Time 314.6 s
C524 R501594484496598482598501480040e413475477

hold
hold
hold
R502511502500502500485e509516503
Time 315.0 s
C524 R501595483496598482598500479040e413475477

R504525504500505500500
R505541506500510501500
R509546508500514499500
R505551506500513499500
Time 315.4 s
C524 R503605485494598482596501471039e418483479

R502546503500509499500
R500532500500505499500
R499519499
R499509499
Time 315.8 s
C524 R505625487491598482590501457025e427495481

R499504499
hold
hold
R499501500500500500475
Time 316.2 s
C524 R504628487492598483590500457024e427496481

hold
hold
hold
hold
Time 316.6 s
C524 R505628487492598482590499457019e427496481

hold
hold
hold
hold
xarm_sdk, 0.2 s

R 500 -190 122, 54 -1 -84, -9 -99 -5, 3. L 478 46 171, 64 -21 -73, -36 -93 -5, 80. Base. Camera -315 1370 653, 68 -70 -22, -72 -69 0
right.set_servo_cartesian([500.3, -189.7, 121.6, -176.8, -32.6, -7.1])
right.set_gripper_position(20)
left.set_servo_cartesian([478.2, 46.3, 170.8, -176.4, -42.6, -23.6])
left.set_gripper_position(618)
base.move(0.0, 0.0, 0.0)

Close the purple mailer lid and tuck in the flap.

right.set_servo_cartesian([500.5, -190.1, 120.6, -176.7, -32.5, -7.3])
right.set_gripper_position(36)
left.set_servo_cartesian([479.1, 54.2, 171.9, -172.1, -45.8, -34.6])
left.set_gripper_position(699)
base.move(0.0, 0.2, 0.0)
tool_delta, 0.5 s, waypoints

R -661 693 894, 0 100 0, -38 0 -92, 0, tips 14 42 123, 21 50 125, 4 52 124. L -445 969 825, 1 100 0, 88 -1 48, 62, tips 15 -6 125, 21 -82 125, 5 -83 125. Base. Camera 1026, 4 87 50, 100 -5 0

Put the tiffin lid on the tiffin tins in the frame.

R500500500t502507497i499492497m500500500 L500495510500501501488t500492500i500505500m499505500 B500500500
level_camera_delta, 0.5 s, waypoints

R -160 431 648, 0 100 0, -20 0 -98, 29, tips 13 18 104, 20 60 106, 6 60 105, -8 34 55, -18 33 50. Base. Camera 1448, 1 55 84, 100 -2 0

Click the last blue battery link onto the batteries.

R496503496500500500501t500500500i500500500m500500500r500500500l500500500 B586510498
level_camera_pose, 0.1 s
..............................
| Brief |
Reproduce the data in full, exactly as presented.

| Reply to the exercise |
Time 314.6 s
C524 R501594484496598482598501480040e413475477

hold
hold
hold
R502511502500502500485e509516503
Time 315.0 s
C524 R501595483496598482598500479040e413475477

R504525504500505500500
R505541506500510501500
R509546508500514499500
R505551506500513499500
Time 315.4 s
C524 R503605485494598482596501471039e418483479

R502546503500509499500
R500532500500505499500
R499519499
R499509499
Time 315.8 s
C524 R505625487491598482590501457025e427495481

R499504499
hold
hold
R499501500500500500475
Time 316.2 s
C524 R504628487492598483590500457024e427496481

hold
hold
hold
hold
Time 316.6 s
C524 R505628487492598482590499457019e427496481

hold
hold
hold
hold
xarm_sdk, 0.2 s

R 500 -190 122, 54 -1 -84, -9 -99 -5, 3. L 478 46 171, 64 -21 -73, -36 -93 -5, 80. Base. Camera -315 1370 653, 68 -70 -22, -72 -69 0
right.set_servo_cartesian([500.3, -189.7, 121.6, -176.8, -32.6, -7.1])
right.set_gripper_position(20)
left.set_servo_cartesian([478.2, 46.3, 170.8, -176.4, -42.6, -23.6])
left.set_gripper_position(618)
base.move(0.0, 0.0, 0.0)

Close the purple mailer lid and tuck in the flap.

right.set_servo_cartesian([500.5, -190.1, 120.6, -176.7, -32.5, -7.3])
right.set_gripper_position(36)
left.set_servo_cartesian([479.1, 54.2, 171.9, -172.1, -45.8, -34.6])
left.set_gripper_position(699)
base.move(0.0, 0.2, 0.0)
tool_delta, 0.5 s, waypoints

R -661 693 894, 0 100 0, -38 0 -92, 0, tips 14 42 123, 21 50 125, 4 52 124. L -445 969 825, 1 100 0, 88 -1 48, 62, tips 15 -6 125, 21 -82 125, 5 -83 125. Base. Camera 1026, 4 87 50, 100 -5 0

Put the tiffin lid on the tiffin tins in the frame.

R500500500t502507497i499492497m500500500 L500495510500501501488t500492500i500505500m499505500 B500500500
level_camera_delta, 0.5 s, waypoints

R -160 431 648, 0 100 0, -20 0 -98, 29, tips 13 18 104, 20 60 106, 6 60 105, -8 34 55, -18 33 50. Base. Camera 1448, 1 55 84, 100 -2 0

Click the last blue battery link onto the batteries.

R496503496500500500501t500500500i500500500m500500500r500500500l500500500 B586510498
level_camera_pose, 0.1 s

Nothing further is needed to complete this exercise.